To evaluate the efficacy and safety of perioperative use of recombinant activated factor VII (rFVIIa) in noncardiac patients. We searched electronic databases for randomized controlled trials (RCTs) that involved the use of rFVIIa through December 13, 2019 in noncardiac patients without hemophilia. Two investigators extracted the related data and assessed the quality of the included trials. Eleven RCTs examining 993 perioperative patients were ultimately included.
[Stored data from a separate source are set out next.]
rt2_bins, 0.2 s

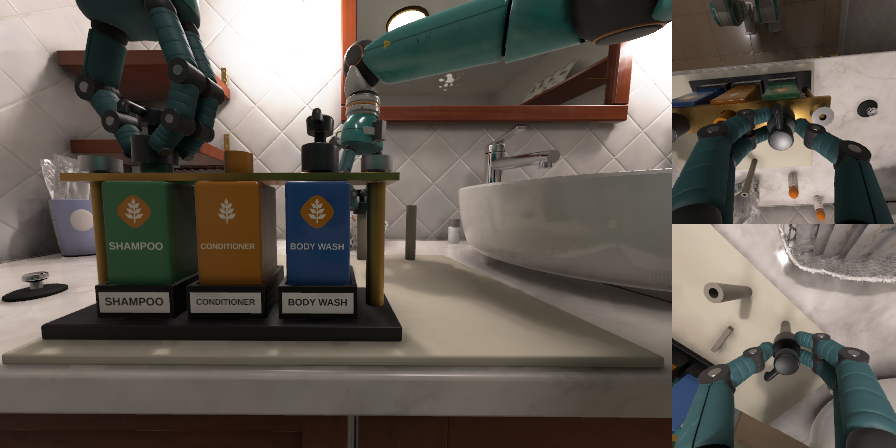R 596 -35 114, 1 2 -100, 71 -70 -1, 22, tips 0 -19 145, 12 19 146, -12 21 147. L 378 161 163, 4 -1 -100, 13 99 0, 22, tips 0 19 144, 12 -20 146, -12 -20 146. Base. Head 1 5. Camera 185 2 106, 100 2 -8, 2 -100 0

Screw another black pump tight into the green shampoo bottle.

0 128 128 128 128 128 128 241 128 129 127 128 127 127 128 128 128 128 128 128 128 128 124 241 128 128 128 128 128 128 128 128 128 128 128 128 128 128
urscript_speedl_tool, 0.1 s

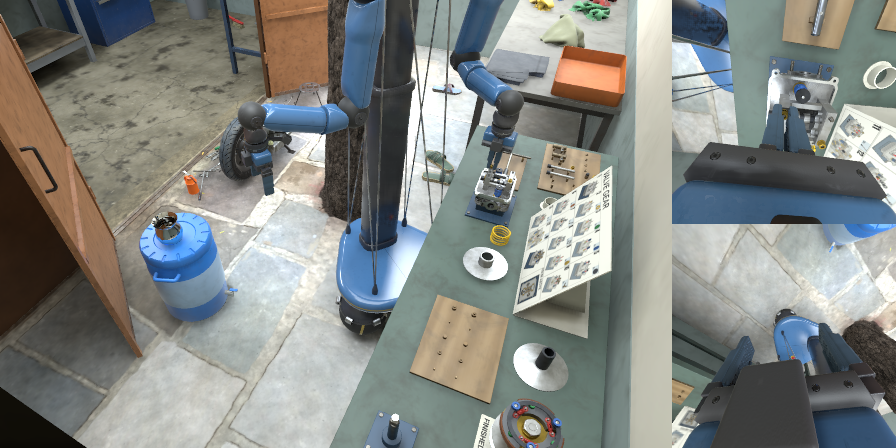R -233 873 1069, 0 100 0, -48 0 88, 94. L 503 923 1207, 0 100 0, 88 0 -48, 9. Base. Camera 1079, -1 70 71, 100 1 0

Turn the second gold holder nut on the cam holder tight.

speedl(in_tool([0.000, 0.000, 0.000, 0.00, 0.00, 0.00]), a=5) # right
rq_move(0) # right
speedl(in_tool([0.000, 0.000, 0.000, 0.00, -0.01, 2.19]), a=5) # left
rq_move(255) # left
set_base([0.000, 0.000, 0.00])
The use of rFVIIa did not decrease all-cause mortality (RR:0.90; 95% CI:0.50,1.64; I2=0.0%; P=0.738), shorten the length of ICU (SMD:-0.15; 95% CI:-0.47,0.17; I2=0.0%; P=0.346) or hospital (SMD:0.42; 95% CI:-0.05,0.89; I2=0.0%; P=0.078) stay, or increase incidence of the thromboembolic events (RR:1.30; 95% CI:0.70,2.41; I2=0.0%; P=0.403) among perioperative patients. However, individual RCT analyses showed that the use of rFVIIa could reduce the volume of blood loss (including prostatic cancer, severe acute pancreatitis (SAP), and spinal disease) and the transfusion of RBCs (including prostatic cancer, SAP, and spinal disease) and FFP (SAP) in a subset of perioperative patients. Publication bias was not present. For perioperative hemorrhagic patients, rFVIIa-based hemostatic therapy showed no effect on mortality, ICU or hospital LOS, or the rate of thromboembolic events, although it appears to decrease blood loss and reduce the need for blood product transfusion in a subset of patients.